The spirit of this wine comes from an Applebees in Memphis. Dale walked in and scanned his eyes around. She was sitting in the corner booth, wringing her hands. Betsy. They haven’t spoken for years and judging from the way Dale hesitantly sauntered to the booth, they could’ve gone a few more. She ordered a side salad, he the ribs. Their small talk turned into dramatic pauses, of which didn’t seem too dramatic amongst the Blue Moon-Swilling Casual Sports Watchers and Crying Children. They were just part of the scenery. The food finally arrived and Dale immediately dove into the ribs, in effort to avoid any window of conversation. But Betsy still instigated. “Now that’s some real Memphis Barbecue right there, aint it?”. Dale nodded in agreement. Somewhat resembling the real thing, but with a warm familiarity. And for a moment, they enjoyed each other’s company. Outside, Bill put on his skimask, cracked his knuckles, exhaled deeply and drove away. His work was done.
– This wine was enjoyed easily. Not because of it’s candyriffic taste, but because Roscoe’s beverage was much, much worse. As I imbibed on my free libations, Roscoe struggled mightily with choking down a non-alcoholic beer endorsed by M.A.D.D. themselves. It reeked of soy sauce and tasted like tofu water. But don’t take my word for it. Read for it yourself in his upcoming review [Nudge, Roscoe, nudge]!
– When not discussing how terrible our beverages were, we discussed the fine arts.
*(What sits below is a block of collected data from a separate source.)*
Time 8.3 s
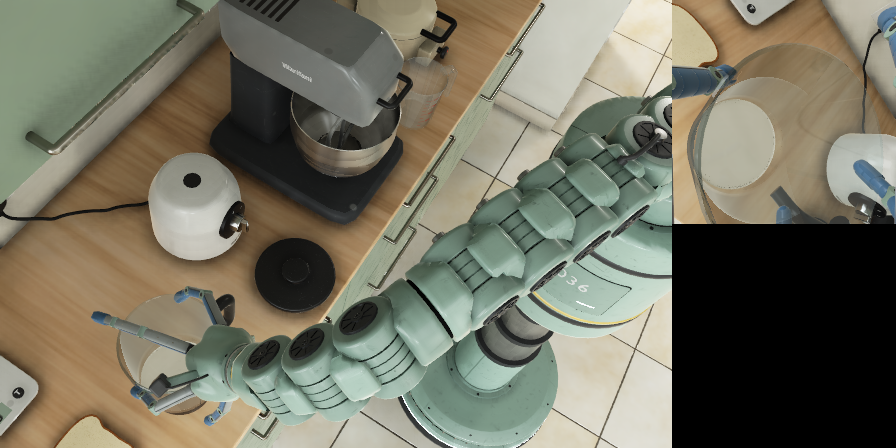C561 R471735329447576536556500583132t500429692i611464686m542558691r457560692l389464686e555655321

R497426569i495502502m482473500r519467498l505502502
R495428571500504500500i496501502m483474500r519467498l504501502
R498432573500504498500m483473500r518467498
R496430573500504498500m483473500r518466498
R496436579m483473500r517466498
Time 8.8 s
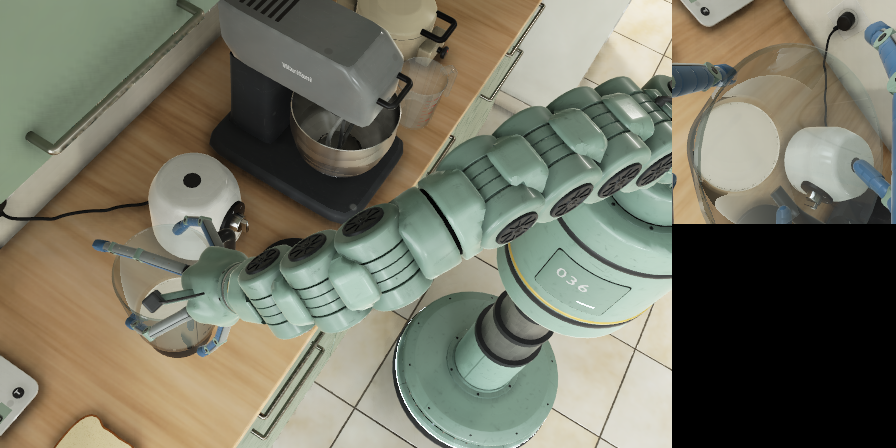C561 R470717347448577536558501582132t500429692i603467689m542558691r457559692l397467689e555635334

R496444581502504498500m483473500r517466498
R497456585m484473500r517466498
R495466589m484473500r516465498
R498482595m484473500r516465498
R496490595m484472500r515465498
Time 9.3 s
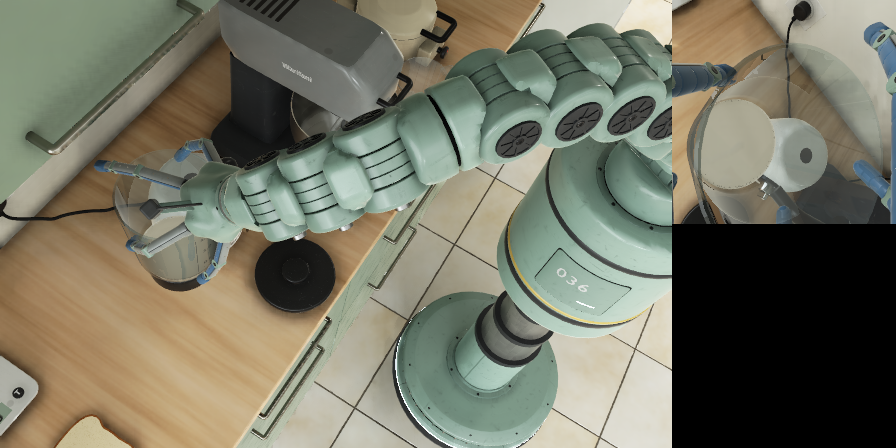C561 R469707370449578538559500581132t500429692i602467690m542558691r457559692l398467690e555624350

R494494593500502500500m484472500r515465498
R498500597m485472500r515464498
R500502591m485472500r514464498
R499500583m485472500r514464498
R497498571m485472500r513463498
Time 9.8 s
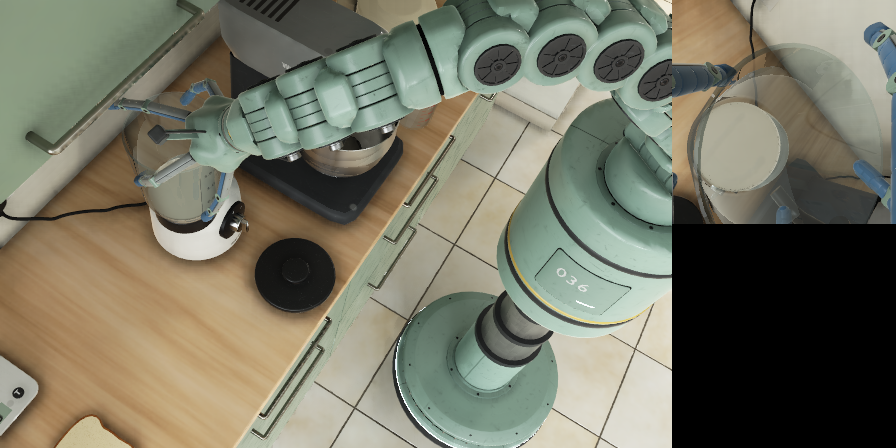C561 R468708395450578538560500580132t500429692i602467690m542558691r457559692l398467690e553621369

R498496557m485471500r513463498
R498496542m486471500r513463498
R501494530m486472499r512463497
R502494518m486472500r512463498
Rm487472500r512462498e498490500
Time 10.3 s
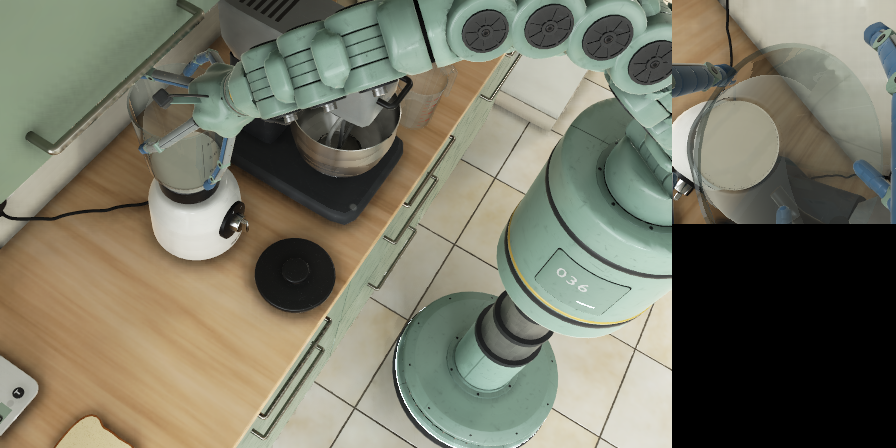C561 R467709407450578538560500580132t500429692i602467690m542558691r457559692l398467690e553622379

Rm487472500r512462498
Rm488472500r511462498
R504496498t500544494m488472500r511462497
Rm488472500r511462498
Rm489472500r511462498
I gave him my thoughtful review of the Broadway Musical rendition of American Psycho:
The tickets are 150 bucks a pop, I want to see a TV from 1991, fuck you.
I think that about sums it up.
– On the way home, I immediately caught a train [a rarity in the 11:30-Midnight timeslot], squeezed into a seat and blasted some Beach Boys into my earholes. This cute girl sitting diagonal from me was looking right in my direction, totally amused. Does she know me? Do I look funny to her? Like haha funny or good funny? What I didn’t realize was that there was a very attractive man sitting next to me and what he didn’t realize was that an orange fell out of his bag and was rolling across the floor. Ahahahahah. That’s so funny. Oh, when things happen to attractive people. What a laugh. I briefly considered trying to one-up him by letting my wine bottle roll out of my bag, but I deduced that:
a. It would not be very funny
b. It would be rather dangerous
c. Nobody would notice because they’re too busy still being amused by the handsome man
d. I’d lose the rest of my wine
Instead, I sat there and listened to “Help Me, Rhonda” on repeat. That song is catchy as hell. It’s also relatable, because there’s been numerous times in my life where I’d be praying for a Rhonda. I could really use one right now. Still never met a Rhonda. Where in the fuck is Rhonda?!?
– When I got home, I prepared some Pizza Rolls and gazed out the window. In a fleeting moment, I was convinced that a saw a child clapping, but it turned out to be just a tree branch.
– I also became startled when the microwave went off. I realized that the chime is the same exact note as the whistle in “All Summer Long”. My microwave loves The Beach Boys.
– I then decided to start playing GTA V again. I forgot how long it takes to install that stupid game. I sat there for over an hour, sipping on my Laffy Taffy and watching a bar slowly crawl. I woke up at 4 AM with the game fully installed and my wine glass empty. Good riddance. Good night. Good everything.
Nero Flies Over The Sicilian House and Indicates The Geography Of Africa For His Project: Goes good with waiting for stuff to install!